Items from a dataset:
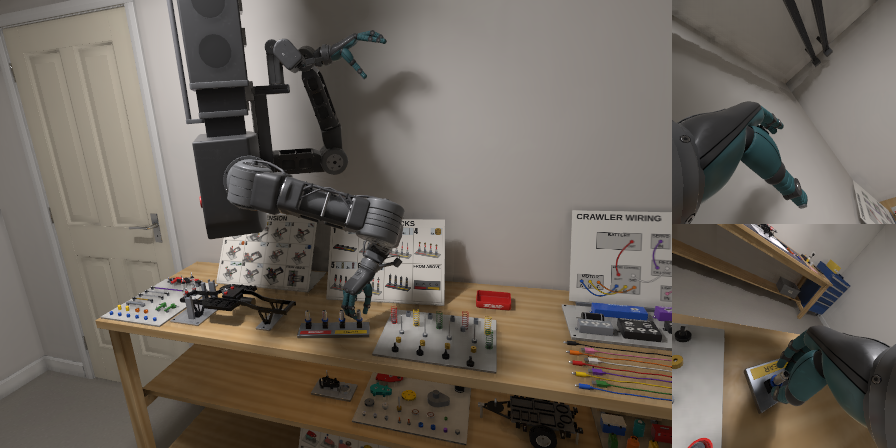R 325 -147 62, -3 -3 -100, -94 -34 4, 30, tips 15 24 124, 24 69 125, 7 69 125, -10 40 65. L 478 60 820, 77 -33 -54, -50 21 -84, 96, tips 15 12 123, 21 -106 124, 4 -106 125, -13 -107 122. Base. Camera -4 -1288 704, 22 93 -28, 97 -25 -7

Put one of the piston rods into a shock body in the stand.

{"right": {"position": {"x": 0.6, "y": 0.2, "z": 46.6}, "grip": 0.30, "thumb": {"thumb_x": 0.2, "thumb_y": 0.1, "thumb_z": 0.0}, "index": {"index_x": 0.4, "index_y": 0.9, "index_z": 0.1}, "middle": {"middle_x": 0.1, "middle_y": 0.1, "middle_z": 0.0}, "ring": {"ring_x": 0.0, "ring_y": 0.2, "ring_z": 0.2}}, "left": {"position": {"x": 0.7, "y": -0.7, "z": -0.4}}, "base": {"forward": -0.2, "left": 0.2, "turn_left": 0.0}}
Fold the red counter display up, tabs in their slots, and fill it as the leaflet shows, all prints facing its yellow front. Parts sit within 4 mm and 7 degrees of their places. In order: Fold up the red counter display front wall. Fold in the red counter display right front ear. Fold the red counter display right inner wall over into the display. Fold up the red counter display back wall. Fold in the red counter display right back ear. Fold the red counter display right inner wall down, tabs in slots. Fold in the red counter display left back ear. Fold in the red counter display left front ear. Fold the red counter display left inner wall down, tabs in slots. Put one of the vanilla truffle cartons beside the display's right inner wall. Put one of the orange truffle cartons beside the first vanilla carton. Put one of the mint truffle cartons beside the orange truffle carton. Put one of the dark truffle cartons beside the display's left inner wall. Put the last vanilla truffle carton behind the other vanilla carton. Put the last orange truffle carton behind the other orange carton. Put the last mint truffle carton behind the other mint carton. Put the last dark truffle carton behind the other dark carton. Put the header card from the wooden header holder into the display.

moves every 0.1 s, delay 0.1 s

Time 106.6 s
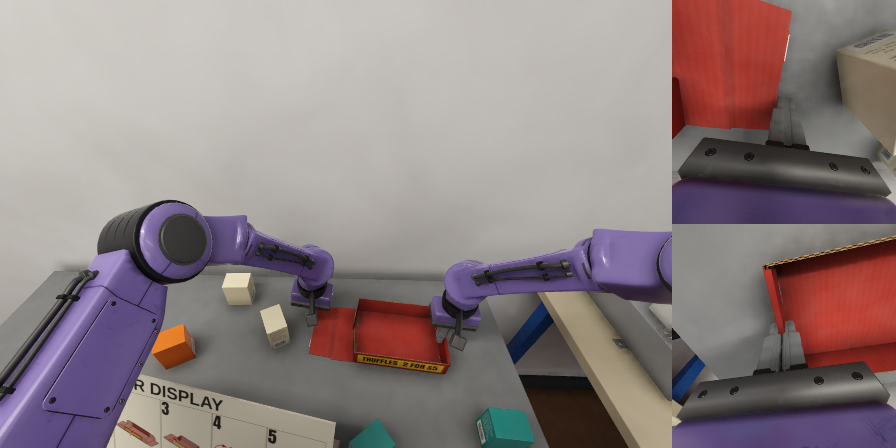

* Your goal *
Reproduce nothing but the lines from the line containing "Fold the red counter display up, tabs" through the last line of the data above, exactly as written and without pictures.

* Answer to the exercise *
Fold the red counter display up, tabs in their slots, and fill it as the leaflet shows, all prints facing its yellow front. Parts sit within 4 mm and 7 degrees of their places. In order: Fold up the red counter display front wall. Fold in the red counter display right front ear. Fold the red counter display right inner wall over into the display. Fold up the red counter display back wall. Fold in the red counter display right back ear. Fold the red counter display right inner wall down, tabs in slots. Fold in the red counter display left back ear. Fold in the red counter display left front ear. Fold the red counter display left inner wall down, tabs in slots. Put one of the vanilla truffle cartons beside the display's right inner wall. Put one of the orange truffle cartons beside the first vanilla carton. Put one of the mint truffle cartons beside the orange truffle carton. Put one of the dark truffle cartons beside the display's left inner wall. Put the last vanilla truffle carton behind the other vanilla carton. Put the last orange truffle carton behind the other orange carton. Put the last mint truffle carton behind the other mint carton. Put the last dark truffle carton behind the other dark carton. Put the header card from the wooden header holder into the display.

moves every 0.1 s, delay 0.1 s

Time 106.6 s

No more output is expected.